Как-то раз я в сердцах назвал Сердецкого мажором, другим гренадером это понравилось. Они подхватили и понеслось. Даже семёновцев с их 'красавчиками' заразили.

Я так увлёкся воспоминаниями, что не сразу сообразил - у ворот творится что-то неладное. Оттуда пулей летел подчасок. Он заскочил в штаб, вытащил оттуда трясущегося капитана и взволнованного Ипатова, они побежали втроём. Толстой на ходу пригрозил мне кулаком. Не зная, что и подумать, я вытянулся во фрунт и сделал фузеей на караул.

Ворота распахнулись, на полковой двор вошла многочисленная процессия с факелами. От набившегося народа враз сделалось тесно, как на торжке в базарный день. Впереди всех шагала высокая полная женщина с гордо поднятой головой. По бокам её сопровождали двое в роскошных одеяниях. Одного я узнал сразу - это был Густав Бирон. Он что-то говорил женщине на ухо, та слушала его внимательно, одобрительно кивая. Второй уступал Густаву ростом, но в его внешности были общие черты с подполковником. Любой мог без труда распознать в них родственников.

'Фаворит пожаловал', - без труда догадался я. Братья есть братья, кровное родство даёт о себе знать.

Процессия направилась в сторону штаба. Внезапно, женщина остановилась и подошла ко мне. Я замер, перестал дышать. Сама императрица Анна Иоанновна обратила на меня внимание.
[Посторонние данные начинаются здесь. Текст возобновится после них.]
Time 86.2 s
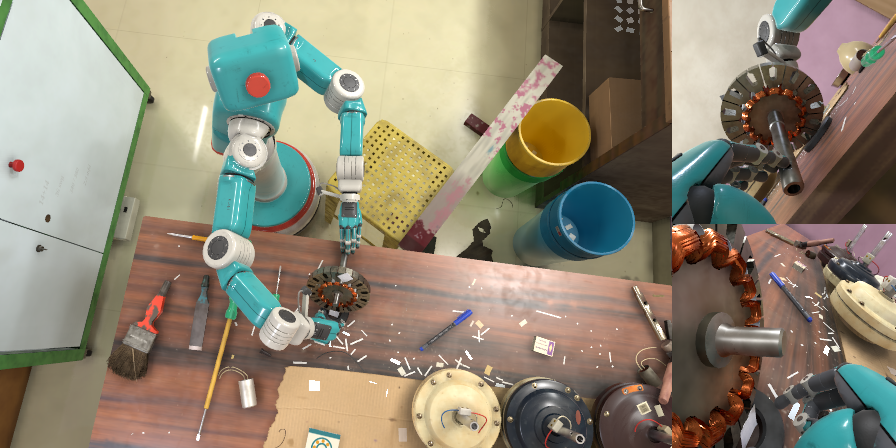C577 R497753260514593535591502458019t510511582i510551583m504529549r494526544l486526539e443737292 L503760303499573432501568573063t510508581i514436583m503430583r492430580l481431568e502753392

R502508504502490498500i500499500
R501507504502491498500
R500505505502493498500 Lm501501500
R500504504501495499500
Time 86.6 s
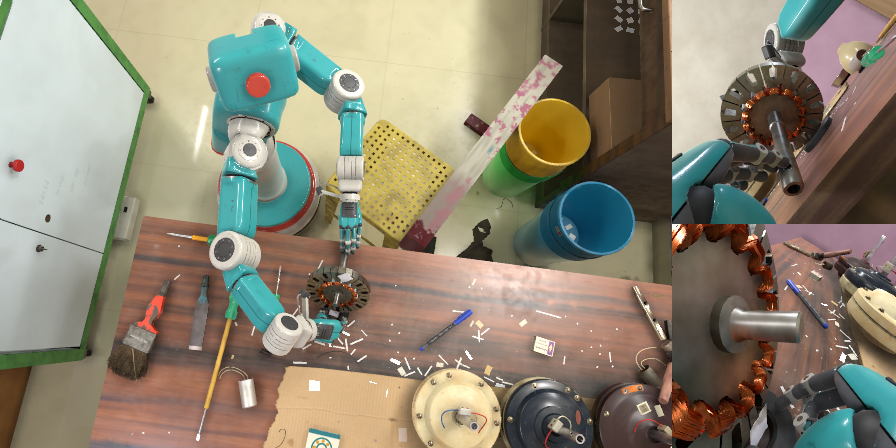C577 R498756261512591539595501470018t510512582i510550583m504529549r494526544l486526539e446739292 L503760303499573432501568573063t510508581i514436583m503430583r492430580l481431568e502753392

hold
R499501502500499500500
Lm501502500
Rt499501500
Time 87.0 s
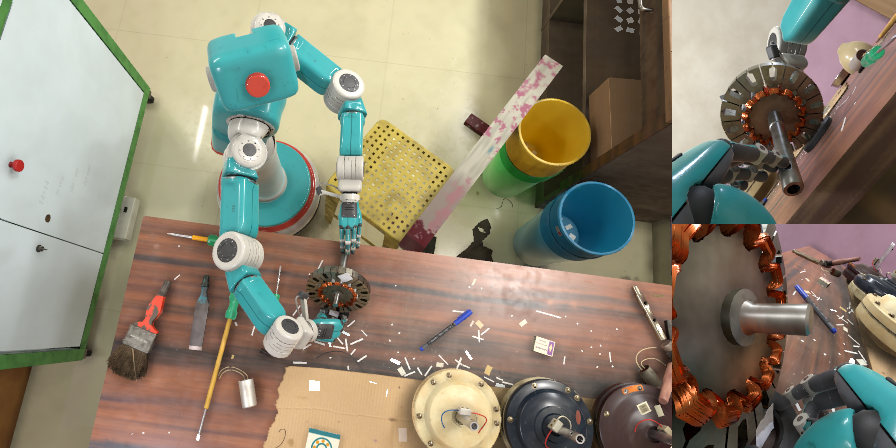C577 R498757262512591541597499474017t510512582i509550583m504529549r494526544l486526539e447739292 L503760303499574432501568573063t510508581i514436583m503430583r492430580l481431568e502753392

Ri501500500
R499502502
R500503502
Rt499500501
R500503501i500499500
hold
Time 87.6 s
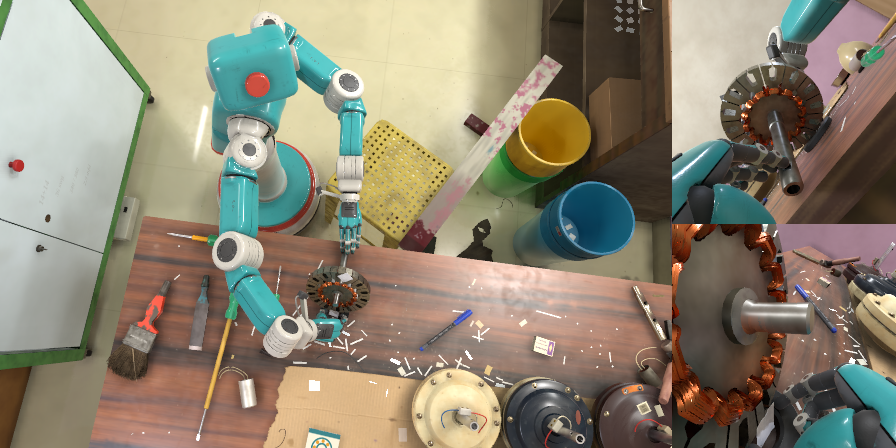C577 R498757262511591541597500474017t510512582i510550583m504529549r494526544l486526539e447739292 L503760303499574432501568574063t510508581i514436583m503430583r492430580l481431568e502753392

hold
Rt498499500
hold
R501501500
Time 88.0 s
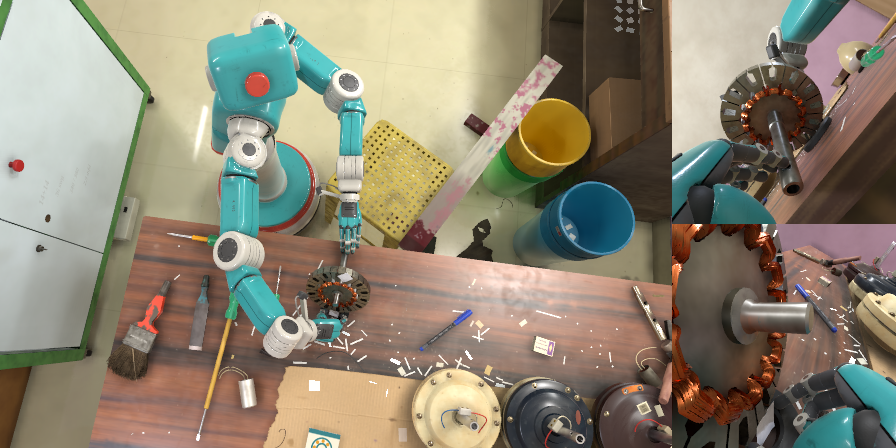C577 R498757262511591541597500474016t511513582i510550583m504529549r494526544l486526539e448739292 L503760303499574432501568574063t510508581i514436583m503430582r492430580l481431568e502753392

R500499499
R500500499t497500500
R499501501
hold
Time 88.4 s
- Кто этот Голиаф? - в голосе царицы слышалась отдышка, однако смотрела она с нескрываемым интересом.

- О, я его знаю, ваше величество. Это гренадер третьей роты фон Гофен, - пояснил подполковник.

- Он из Пруссии?

- Нет, ваше величество, из Курляндии. Мы земляки.

- Вот как, - императрица загадочно улыбнулась. - Выходит не перевелись ещё в герцогстве могучие телом богатыри. И давно он служит?
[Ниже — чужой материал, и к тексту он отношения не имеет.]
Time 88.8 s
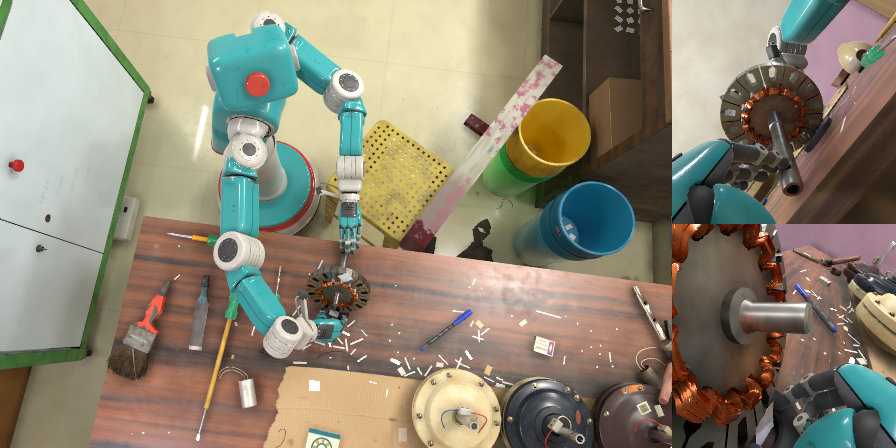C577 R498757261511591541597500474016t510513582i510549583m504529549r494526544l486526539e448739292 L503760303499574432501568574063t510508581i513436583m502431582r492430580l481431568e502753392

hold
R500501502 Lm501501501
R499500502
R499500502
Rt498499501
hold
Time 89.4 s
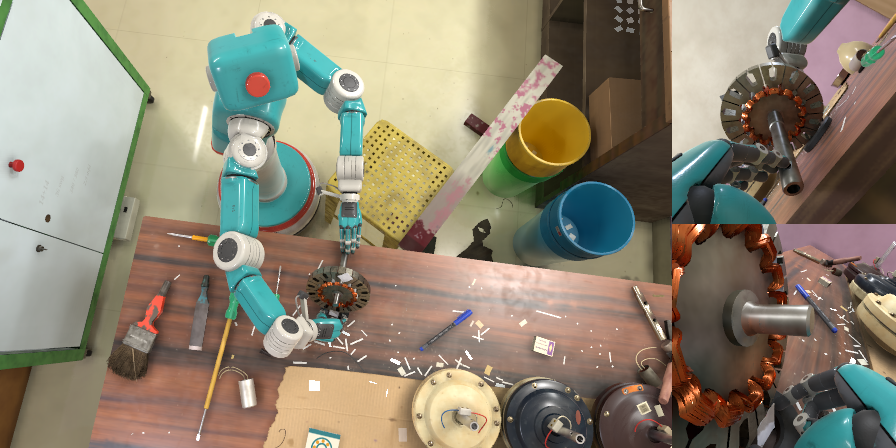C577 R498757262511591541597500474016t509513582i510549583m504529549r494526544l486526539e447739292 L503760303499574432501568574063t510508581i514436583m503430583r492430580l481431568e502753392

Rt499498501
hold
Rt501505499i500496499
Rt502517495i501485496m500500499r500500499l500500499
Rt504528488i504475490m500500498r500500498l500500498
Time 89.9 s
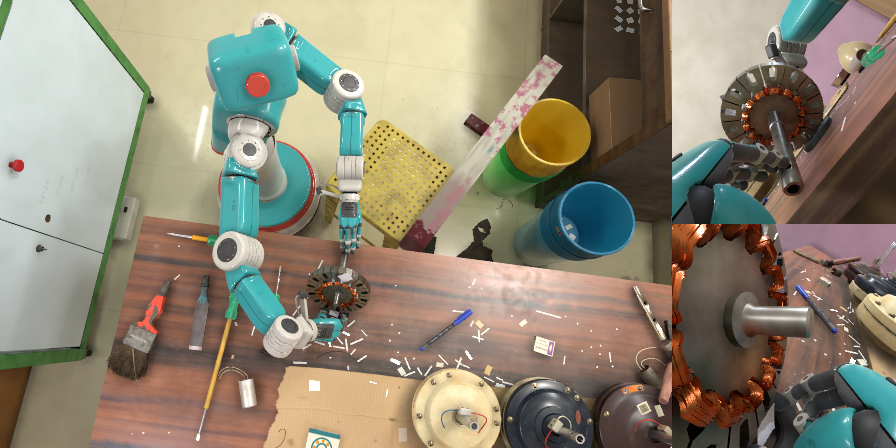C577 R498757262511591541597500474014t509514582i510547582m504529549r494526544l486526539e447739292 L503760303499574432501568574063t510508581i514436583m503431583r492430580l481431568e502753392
- Несколько месяцев, ваше величество.

- И как служит? Достаточно ли расторопен, знает ли артикулы и экзерциции воинские.

Густав посмотрел на Толстого. Капитан пожал плечами:

- Вот капрал его, Ипатов. Он знает.

- Говори, - приказал Бирон Ипатову.

- Слушаюсь, ваше высокоблагородие, - чётко отрапортовал тот:

- Гренадер сей весьма прилежный, хучь и недавно в роте, но уже на хорошем счету. Толков, исполнителен, смекалист.

- Более того, - вмешался Бирон, - по прибытии в Россию он вступился за поручика Измайловского полка Месснера, скрестив шпаги со злодеями.

Анна Иоанновна удивлённо подняла брови.

- При ближайшей баллотировке непременно дайте ему чин капрала, - велела она и снова зашагала к штабу.

Густав на мгновение задержался, склонился в мою сторону и тихо произнёс:

- А ты молодец. Понравился государыне. Смотри, как бы тебя не съели.